1945. Au sortir de la Seconde guerre mondiale, l’effort de reconstruction était tel que les pouvoir publics se lancèrent dans la création de cités d’urgence avec les grands ensembles qui viendront s’implanter principalement en périphérie des villes. Ils concentreront une grande partie des populations à la recherche d’un emploi et d’un toit.

1964. Vingt ans plus tard, la croissance incontrôlée de la région parisienne a conduit le gouvernement à définir un schéma directeur d’aménagement urbain (SDAURIF) avec la volonté de créer cinq villes nouvelles. Nous étions en 1964. En suivant deux axes tangentiels à la Seine, seront créées Cergy-Pontoise, Marne-la-Vallée et Melun-Sénart sur la rive droite, Saint-Quentin-en-Yvelines et Evry sur la rive gauche.

Ces villes devaient répondre rapidement à l'essor de la région en accueillant chacune entre 350 000 et 400 000 habitants. Les villes nouvelles relevaient le défi en recherchant l’autonomie à travers le regroupement des fonctions : logements, emplois, services, commerces, lieux culturels, équipements sportifs, etc…

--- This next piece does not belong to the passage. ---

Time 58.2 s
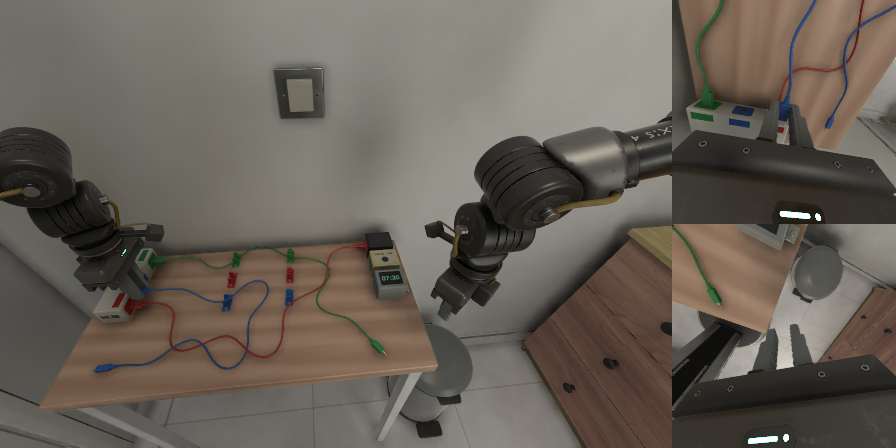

1974. « La taille de la ville n’est pas seulement une question de nombre d’habitants mais aussi d’occupation et d’étalement dans l’espace. Il faut éviter de couper la ville en tranches « travail – logements – achats, etc. ». Au-delà d’un certain étalement, il n’y a plus de ville, même si les divers centres d’un « ensemble urbain » apparaissent suffisants et que les distances en temps entre les éléments sont relativement courtes … L’ère des lotissements, des grands ensembles, des villes dortoirs et des cités résidentielles souvent sans vie, est révolue ». Ainsi s’exprimait Emmanuel Besnard-Bernadac, rapporteur de la Commission mixte des villes nouvelles du Comité consultatif économique et social. Nous étions en février 1974 !

Que s’est-il passé depuis pour que les orientations initiales aient été si peu suivies ?

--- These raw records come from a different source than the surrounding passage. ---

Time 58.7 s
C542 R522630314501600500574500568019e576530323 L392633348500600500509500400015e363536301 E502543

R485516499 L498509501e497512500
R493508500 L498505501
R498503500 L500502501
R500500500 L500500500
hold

L’Etat en confiant la gestion des villes nouvelles aux élus locaux n’a-t-il pas pris le risque de voir ces ensembles urbains se désorganiser en oubliant le sens premier de leur conception ?

1984. Avec le retrait de Melun, la ville nouvelle de Melun-Sénart deviendra Sénart tout simplement. Et Evry ville nouvelle se recroquevillera sur quatre communes seulement (Evry, Courcouronnes, Lisses et Bondoufle).

17 01

2021. En examinant le cas d’Evry nous pouvons observer plusieurs contradictions.

Le choix du site

L'entêtement à construire une ville sans relief, ignorant délibérément les paysages qui la composent comme la vallée de la Seine et le coteau qui abrite la ville ancienne constitue sans doute l'erreur de départ que personne ne semble vouloir mesurer. L'histoire nous a montré qu'il n'y avait pas de recette miracle. Chaque ville s’édifie en fonction des événements historiques, économiques et sociaux qui l'ont traversée. La ville, c'est de l'histoire solidifiée.

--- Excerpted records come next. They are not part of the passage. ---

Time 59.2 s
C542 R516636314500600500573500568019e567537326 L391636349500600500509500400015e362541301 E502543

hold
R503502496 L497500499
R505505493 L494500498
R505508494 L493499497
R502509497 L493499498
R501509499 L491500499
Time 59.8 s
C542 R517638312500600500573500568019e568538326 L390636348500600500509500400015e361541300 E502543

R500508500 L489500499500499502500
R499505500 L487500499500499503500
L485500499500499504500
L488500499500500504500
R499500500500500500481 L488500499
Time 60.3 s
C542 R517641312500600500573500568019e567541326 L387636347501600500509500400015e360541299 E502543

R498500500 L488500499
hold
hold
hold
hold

Coupures urbaines et attraction de Paris

L'autoroute A6, la nationale 7, les différents boulevards urbains nécessaires à la circulation automobile ont fractionné le territoire en morceaux de ville indépendants les uns des autres. L'habitant se trouve en présence de véritables coupures urbaines qui accentuent la difficulté à relier les quartiers entre eux. La densité des éléments nécessaires à la vie citadine (commerces en pieds d’immeubles, mixité des usages du bâti, etc…) n’a pas réussi à s’imposer. Par ailleurs, située trop proche du centre de gravité que représente Paris, Evry, comme la plupart des autres villes nouvelles, a abandonné ses ambitions initiales. Elle a perdu son autonomie et est désormais dépendante des réseaux de transport en commun et des axes routiers saturés en quasi permanence.

La mobilité en ville

Il suffit de traverser la ville d’Evry aujourd'hui pour comprendre que le maillage routier n’est plus adapté aux déplacements alternatifs, qu'ils soient piétons, deux-roues, personnes à mobilité réduite (PMR) ou autres. L'absence de traitement de l'espace public ne semblait pas préoccuper les concepteurs de la ville. « Le cadre de vie que nous fabriquions passait au rang des accessoires » comme le soulignera Michel Mottez, urbaniste en chef à l’Etablissement Public de la Ville d’Evry (EPEVRY) dans son ouvrage Carnets de campagne Evry 1967 - 2007. Il reconnaît lui-même que cette stratégie aura pour conséquence d’éloigner les urbanistes du terrain. Le contact avec les habitants est rompu, et justifiera la pauvreté de traitement des espaces publics. Le désintérêt de l’EPEVRY à cet égard, relève essentiellement de motifs économiques par une mauvaise estimation dans les bilans prévisionnels initiaux, sans réajustement par la suite. Parvenir à une mixité sociale en attirant des cadres supérieurs dans ces conditions semble illusoire.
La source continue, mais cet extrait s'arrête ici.